Pride Month 2023 ended pretty brutally with Supreme Court rulings on everything from businesses being allowed to discriminate against LGBTQ+ people and Indigenous communities remaining deprived of water. It’s not all bad news; the Indigenous Child Welfare Act was upheld and the court sided with Black voters in Alabama by rejecting a redistricting that would have suppressed their votes even more. Still, it’s hard to not see how the 6-3 conservative majority in the Court, with 3 of those members being appointed by a president who lost the popular vote, is very, very bad, to the point where many are (rightfully) questioning the system by which 9 unelected people can decide the fate of millions.

Most presciently for my own profession in STEM education are (1) the cancellation of Biden’s student loan debt relief plan and (2) the the end of affirmative action. You surely don’t need me to tell you that these will hurt the American public, but let’s break down exactly why this matters and how it connects to everything else conservatives have been doing in this country.

Tweet from user @JUNlPER. “conservatives: yaaaaay lgbtq people can legally be discriminated against and young people will be tied to debt until they die yaaaaaay. young people: we want america to collapse. conservatives: what’s happening to americas youth? why are they so radical and hate us?” (Twitter) (also, gotta love how Twitter embeds don’t work anymore since Elon took over!!)

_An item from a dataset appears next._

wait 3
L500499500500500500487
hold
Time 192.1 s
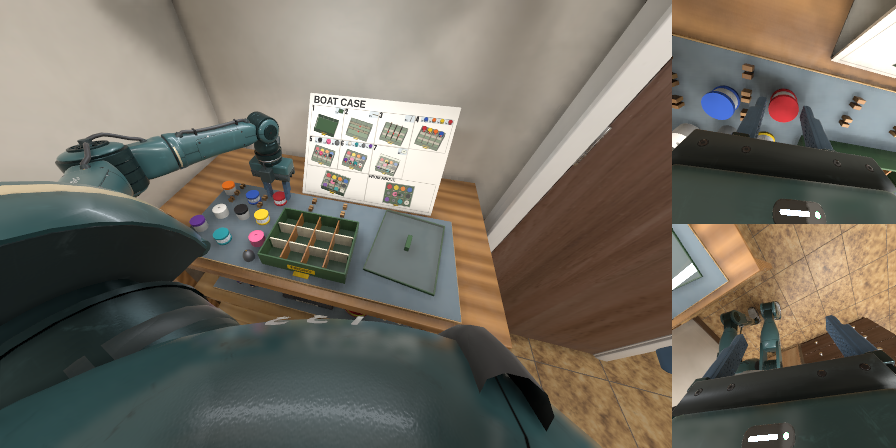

Affirmative Action was the mechanism by which historically-excluded and marginalized groups have gained access to higher education, especially for women and people of color. Higher education has always been predominantly white and male—it was designed that way from the ground up—so the rule was meant to put its finger on the scales to provide a small counterweight against centuries of systemic injustice.

The field of science, particularly biology, is guilty for some of this injustice. In the earliest days of modern science, racists practiced phrenology to “determine” that women’s brains and Black people’s brains were smaller, and thus these groups are more suited to domestic labor or field labor (respectively, or both for Black women). Standardized tests such as the SAT and IQ score are merely the latest iteration of this method of bias, having been invented by eugenicists as a means to rank certain classes of people as having lower intelligence. To this day, the SAT is used to assess student learning and determine who gets into college. This is to say nothing of the economic privileges that are distributed across racial lines on the level of individuals (the ability to hire private tutors, the ability to do extracurricular activities because you don’t have to work, or having parents that went to the college you apply for) and the systemic (your school district being well-funded enough to have AP or Early College Experience classes). Make no mistake: the gutting of affirmative action will have a negative effect on the American public that will last generations and will take generations to fix.